AAAI Conference 2019 Conference Paper

Evolutionarily Learning Multi-Aspect Interactions and Influences from Network Structure and Node Content

  • Songlei Jian
  • Liang Hu
  • Longbing Cao
  • Kai Lu
  • Hang Gao

The formation of a complex network is highly driven by multi-aspect node influences and interactions, reflected on network structures and the content embodied in network nodes. Limited work has jointly modeled all these aspects, which typically focuses on topological structures but overlooks the heterogeneous interactions behind node linkage and contributions of node content to the interactive heterogeneities. Here, we propose a multi-aspect interaction and influence-unified evolutionary coupled system (MAI-ECS) for network representation by involving node content and linkage-based network structure. MAI-ECS jointly and iteratively learns two systems: a multi-aspect interaction learning system to capture heterogeneous hidden interactions between nodes and an influence propagation system to capture multiaspect node influences and their propagation between nodes. MAI-ECS couples, unifies and optimizes the two systems toward an effective representation of explicit node content and network structure, and implicit node interactions and influences. MAI-ECS shows superior performance in node classification and link prediction in comparison with the stateof-the-art methods on two real-world datasets. Further, we demonstrate the semantic interpretability of the results generated by MAI-ECS.

AAAI Conference 2018 Conference Paper

Metric-Based Auto-Instructor for Learning Mixed Data Representation

  • Songlei Jian
  • Liang Hu
  • Longbing Cao
  • Kai Lu

Mixed data with both categorical and continuous features are ubiquitous in real-world applications. Learning a good representation of mixed data is critical yet challenging for further learning tasks. Existing methods for representing mixed data often overlook the heterogeneous coupling relationships between categorical and continuous features as well as the discrimination between objects.

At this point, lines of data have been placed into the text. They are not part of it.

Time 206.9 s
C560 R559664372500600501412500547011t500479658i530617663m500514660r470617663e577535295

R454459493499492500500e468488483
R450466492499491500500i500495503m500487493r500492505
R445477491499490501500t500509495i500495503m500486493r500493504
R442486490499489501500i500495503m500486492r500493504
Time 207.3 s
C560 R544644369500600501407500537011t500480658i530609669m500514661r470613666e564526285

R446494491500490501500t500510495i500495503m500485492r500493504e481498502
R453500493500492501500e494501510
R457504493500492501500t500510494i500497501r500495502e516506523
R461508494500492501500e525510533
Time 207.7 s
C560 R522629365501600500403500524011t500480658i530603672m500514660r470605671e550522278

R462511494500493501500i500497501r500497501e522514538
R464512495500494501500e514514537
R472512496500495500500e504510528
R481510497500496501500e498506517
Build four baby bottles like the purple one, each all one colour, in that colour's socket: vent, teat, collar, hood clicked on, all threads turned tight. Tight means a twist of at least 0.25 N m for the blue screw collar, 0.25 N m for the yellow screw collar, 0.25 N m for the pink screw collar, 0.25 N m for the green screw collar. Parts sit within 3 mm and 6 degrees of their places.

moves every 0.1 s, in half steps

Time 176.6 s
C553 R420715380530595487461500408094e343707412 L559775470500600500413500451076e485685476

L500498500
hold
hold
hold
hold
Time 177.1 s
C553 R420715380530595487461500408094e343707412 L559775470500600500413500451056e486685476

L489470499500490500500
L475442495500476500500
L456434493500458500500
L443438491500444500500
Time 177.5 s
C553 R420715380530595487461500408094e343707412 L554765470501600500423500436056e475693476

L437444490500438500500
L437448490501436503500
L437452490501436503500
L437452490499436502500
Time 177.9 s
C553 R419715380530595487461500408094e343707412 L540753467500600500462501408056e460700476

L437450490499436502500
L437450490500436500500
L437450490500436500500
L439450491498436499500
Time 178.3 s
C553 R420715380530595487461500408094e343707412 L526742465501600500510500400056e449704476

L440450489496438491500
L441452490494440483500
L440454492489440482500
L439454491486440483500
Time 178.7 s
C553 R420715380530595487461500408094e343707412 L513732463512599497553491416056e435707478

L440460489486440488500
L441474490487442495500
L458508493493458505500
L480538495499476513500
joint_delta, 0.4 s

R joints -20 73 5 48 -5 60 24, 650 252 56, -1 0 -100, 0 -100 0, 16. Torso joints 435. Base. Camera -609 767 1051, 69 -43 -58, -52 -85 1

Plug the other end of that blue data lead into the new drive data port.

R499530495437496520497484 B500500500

To address these issues, we propose an auto-instructive representation learning scheme to enable margin-enhanced distance metric learning for a discrimination-enhanced representation. Accordingly, we design a metric-based auto-instructor (MAI) model which consists of two collaborative instructors. Each instructor captures the feature-level couplings in mixed data with fully connected networks, and guides the infinite-margin metric learning for the peer instructor with a contrastive order. By feeding the learned representation into both partition-based and density-based clustering methods, our experiments on eight UCI datasets show highly significant learning performance improvement and much more distinguishable visualization outcomes over the baseline methods.

IJCAI Conference 2017 Conference Paper

Embedding-based Representation of Categorical Data by Hierarchical Value Coupling Learning

  • Songlei Jian
  • Longbing Cao
  • Guansong Pang
  • Kai Lu
  • Hang Gao

Learning the representation of categorical data with hierarchical value coupling relationships is very challenging but critical for the effective analysis and learning of such data. This paper proposes a novel coupled unsupervised categorical data representation (CURE) framework and its instantiation, i. e. , a coupled data embedding (CDE) method, for representing categorical data by hierarchical value-to-value cluster coupling learning. Unlike existing embedding- and similarity-based representation methods which can capture only a part or none of these complex couplings, CDE explicitly incorporates the hierarchical couplings into its embedding representation. CDE first learns two complementary feature value couplings which are then used to cluster values with different granularities. It further models the couplings in value clusters within the same granularity and with different granularities to embed feature values into a new numerical space with independent dimensions. Substantial experiments show that CDE significantly outperforms three popular unsupervised embedding methods and three state-of-the-art similarity-based representation methods.